You are advised that it is Macquarie University policy not to set early examinations for individuals or groups of students. All students are expected to ensure that they are available until the end of the teaching semester, that is the final day of the official examination period.
Special Consideration
The only exception to not sitting an examination at the designated time is because of documented illness or unavoidable disruption. In these circumstances you may wish to consider applying for Special Consideration. Information about unavoidable disruption and the special consideration process is available on the web (PDF).
If a Supplementary Examination is granted as a result of the Special Consideration process the examination will be scheduled after the conclusion of the official examination period. For details of the Special Consideration policy specific to the Department of Computing, see the Department's policy page.
To be eligible for special consideration you must show a genuine interest in the unit by participating in its activities. In particular:
- You must get at least 25% of the maximum marks of the combined assignment submissions (that is, 10% of the total unit assessment).
Plagiarism
Please refer to the Department of Computing Plagiarism Policy for the definition of plagiarism, advice on avoiding it and the penalties in place if you are found to have submitted plagiarised work.
University Policy on Grading
Academic Senate has a set of guidelines on the distribution of grades across the range from fail to high distinction.

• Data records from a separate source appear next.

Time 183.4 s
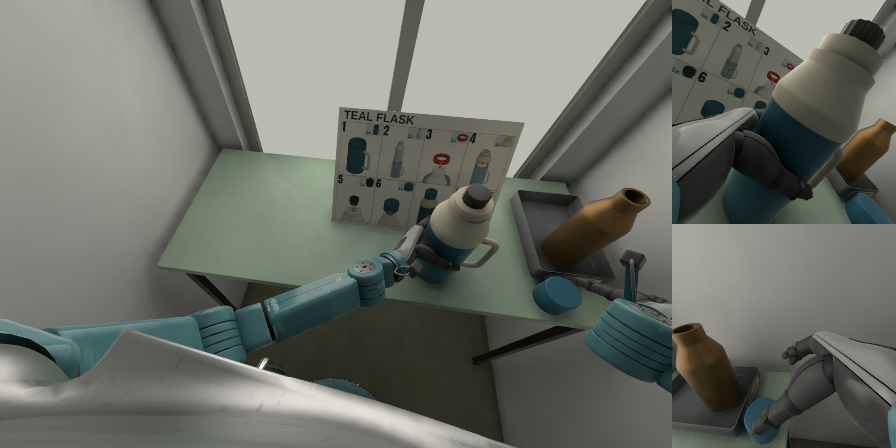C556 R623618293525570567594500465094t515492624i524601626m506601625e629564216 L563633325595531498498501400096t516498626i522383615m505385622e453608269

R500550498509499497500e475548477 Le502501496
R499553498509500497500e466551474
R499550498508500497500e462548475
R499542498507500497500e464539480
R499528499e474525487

Your final result will include one of these grades plus a standardised numerical grade (SNG).
On occasion your raw mark for a unit (i.e., the total of your marks for each assessment item) may not be the same as the SNG which you receive. Under the Senate guidelines, results may be scaled to ensure that there is a degree of comparability across the university, so that units with the same past performances of their students should achieve similar results.
It is important that you realise that the policy does not require that a minimum number of students are to be failed in any unit. In fact it does something like the opposite, in requiring examiners to explain their actions if more than 20% of students fail in a unit.
Student Support Services
Macquarie University provides a range of Academic Student Support Services. Details of these services can accessed at http://www.student.mq.edu.au.
Staff-Student Liaison Committee
The Department has established a Staff-Student Liaison Committee at each level (100, 200, 300) to provide all students studying a Computing unit the opportunity to discuss related issues or problems with both students and staff.
For each meeting, an agenda is issued and minutes are taken. These are posted on the web at:
Details of the regular meeting dates will be posted on the unit home page. Anyone with an interest in Computing units may attend. This includes staff involved in the teaching and administration of the units, and all students currently taking a Computing unit at that level. There are formal Liaison Committee representatives for each unit who attend to present the views of the student body; all students are welcome and are encouraged to attend.
The meetings are usually held in the Department of Computing Meeting Room, E6A357.
To forward agenda items or get in touch with your representative, send an email to comp348liaison@ics.mq.edu.au.
If you have exhausted all other avenues, then you should consult the Director of Teaching (Dr Steve Cassidy) or the Head of Department (Assoc. Prof. Bernard Mans). You are entitled to have your concerns raised, discussed and resolved.